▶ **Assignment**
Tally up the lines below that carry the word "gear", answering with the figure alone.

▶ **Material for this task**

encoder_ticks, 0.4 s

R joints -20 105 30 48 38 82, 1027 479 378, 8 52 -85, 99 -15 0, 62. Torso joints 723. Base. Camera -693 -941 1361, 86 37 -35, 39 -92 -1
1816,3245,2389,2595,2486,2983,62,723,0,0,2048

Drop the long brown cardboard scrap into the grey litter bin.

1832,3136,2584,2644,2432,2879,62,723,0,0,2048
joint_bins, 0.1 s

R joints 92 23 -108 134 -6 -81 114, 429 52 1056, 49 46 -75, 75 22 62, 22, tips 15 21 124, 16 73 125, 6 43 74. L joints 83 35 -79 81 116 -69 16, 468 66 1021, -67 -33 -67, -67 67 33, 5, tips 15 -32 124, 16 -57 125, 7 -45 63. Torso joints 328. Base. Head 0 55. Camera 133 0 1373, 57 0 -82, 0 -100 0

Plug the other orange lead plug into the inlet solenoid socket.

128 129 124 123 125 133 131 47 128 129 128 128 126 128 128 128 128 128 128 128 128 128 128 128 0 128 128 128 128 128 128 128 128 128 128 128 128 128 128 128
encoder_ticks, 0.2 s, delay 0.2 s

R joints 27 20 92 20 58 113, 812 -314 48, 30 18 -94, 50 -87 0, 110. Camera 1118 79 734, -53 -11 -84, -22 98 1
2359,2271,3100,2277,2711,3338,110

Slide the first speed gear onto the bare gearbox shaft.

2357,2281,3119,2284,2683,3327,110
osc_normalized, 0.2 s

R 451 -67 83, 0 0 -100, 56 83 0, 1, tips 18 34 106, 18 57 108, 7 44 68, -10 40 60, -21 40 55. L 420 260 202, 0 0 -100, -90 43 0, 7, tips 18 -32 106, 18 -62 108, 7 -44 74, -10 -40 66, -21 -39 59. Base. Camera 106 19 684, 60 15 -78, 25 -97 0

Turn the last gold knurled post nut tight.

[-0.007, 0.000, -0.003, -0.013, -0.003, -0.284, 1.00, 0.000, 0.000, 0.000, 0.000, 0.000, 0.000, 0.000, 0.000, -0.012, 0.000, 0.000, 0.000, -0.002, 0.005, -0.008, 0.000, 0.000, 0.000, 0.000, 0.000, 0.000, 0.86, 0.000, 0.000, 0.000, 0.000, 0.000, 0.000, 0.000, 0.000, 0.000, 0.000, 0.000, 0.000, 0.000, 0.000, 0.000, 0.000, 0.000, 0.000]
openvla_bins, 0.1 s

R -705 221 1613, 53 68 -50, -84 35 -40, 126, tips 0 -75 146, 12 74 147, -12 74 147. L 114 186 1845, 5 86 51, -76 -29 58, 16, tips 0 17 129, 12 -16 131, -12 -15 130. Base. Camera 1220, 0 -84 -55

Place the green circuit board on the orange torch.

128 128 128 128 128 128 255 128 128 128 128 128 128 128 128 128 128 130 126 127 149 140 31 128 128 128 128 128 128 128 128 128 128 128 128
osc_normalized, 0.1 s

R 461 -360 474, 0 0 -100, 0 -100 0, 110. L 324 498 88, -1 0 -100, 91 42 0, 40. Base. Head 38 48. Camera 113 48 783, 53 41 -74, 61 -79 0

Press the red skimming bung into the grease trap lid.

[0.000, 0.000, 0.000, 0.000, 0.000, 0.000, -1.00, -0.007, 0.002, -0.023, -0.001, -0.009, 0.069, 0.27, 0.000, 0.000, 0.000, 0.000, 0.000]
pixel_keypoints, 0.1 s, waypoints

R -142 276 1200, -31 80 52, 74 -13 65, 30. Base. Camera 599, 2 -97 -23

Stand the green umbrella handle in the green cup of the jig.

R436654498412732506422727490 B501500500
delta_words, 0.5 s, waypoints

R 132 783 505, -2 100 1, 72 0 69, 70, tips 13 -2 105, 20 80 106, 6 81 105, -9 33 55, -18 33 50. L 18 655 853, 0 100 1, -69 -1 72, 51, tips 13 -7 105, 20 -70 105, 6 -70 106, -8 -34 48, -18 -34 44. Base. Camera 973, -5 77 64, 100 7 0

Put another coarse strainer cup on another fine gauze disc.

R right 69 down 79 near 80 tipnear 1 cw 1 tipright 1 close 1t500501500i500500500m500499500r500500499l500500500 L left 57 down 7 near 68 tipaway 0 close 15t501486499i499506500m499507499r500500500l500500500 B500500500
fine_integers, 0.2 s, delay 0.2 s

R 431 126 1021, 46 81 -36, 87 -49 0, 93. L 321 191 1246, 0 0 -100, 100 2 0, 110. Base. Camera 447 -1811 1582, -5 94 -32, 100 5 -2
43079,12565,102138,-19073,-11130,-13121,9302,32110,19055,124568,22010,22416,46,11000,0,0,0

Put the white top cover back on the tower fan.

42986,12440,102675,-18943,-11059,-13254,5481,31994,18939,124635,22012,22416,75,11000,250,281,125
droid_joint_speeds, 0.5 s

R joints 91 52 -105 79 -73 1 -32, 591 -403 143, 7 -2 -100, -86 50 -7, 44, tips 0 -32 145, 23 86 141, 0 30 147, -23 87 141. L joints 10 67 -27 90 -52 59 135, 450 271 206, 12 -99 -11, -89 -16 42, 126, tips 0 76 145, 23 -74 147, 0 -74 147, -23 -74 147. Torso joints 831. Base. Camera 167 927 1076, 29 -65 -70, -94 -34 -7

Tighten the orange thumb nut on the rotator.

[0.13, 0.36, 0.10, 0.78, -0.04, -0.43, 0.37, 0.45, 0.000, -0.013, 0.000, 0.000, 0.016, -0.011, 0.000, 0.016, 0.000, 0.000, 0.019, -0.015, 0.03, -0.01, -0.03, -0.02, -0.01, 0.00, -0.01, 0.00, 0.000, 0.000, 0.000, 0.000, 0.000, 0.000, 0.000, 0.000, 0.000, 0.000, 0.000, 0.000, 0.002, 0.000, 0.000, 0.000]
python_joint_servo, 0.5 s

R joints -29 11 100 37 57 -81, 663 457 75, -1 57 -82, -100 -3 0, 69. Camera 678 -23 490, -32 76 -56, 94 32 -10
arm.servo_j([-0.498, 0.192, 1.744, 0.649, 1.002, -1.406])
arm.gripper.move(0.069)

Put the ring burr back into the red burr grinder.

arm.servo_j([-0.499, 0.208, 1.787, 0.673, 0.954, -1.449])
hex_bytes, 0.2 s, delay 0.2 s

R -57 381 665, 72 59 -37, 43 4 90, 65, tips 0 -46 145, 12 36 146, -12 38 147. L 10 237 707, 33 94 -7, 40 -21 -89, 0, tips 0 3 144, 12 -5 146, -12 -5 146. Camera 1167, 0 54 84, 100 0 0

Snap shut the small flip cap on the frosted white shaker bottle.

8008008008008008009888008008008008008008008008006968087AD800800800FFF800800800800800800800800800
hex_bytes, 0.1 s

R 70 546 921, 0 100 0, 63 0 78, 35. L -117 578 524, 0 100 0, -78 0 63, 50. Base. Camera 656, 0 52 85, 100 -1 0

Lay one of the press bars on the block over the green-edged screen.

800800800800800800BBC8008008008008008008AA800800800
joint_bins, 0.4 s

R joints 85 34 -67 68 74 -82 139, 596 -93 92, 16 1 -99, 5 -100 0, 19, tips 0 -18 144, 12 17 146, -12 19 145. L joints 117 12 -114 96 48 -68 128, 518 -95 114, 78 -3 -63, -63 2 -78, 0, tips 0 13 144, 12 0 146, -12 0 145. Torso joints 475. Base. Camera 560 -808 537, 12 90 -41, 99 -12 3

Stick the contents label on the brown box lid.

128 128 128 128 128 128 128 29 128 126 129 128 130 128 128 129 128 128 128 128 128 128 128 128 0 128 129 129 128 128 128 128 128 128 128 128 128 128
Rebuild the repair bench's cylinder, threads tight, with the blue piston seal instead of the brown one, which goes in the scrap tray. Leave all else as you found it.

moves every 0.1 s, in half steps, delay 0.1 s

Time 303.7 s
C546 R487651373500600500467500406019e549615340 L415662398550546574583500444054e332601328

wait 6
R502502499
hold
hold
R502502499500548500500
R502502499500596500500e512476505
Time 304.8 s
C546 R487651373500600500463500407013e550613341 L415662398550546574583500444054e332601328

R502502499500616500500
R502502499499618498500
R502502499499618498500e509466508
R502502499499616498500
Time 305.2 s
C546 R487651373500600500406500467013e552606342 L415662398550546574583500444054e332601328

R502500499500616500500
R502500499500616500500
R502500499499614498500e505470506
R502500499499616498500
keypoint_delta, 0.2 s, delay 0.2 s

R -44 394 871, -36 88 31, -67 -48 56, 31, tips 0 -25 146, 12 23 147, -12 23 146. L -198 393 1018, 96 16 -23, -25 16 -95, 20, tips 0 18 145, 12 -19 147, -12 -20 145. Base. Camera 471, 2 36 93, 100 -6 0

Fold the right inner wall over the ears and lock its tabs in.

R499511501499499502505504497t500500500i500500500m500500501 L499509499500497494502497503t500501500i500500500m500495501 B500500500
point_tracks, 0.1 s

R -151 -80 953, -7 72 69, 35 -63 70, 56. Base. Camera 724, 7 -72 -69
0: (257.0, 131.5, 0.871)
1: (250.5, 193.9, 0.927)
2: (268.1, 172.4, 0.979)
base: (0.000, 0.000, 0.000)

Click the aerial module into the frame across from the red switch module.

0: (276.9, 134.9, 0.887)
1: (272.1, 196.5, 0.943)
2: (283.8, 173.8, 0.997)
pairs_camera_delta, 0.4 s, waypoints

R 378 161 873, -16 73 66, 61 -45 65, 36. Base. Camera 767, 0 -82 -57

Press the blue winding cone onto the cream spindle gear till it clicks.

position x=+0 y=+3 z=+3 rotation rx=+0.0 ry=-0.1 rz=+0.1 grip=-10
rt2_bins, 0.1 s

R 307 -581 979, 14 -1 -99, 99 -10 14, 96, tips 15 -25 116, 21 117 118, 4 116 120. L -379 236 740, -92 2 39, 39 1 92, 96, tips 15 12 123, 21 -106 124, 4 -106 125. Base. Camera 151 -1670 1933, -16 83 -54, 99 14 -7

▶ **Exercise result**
2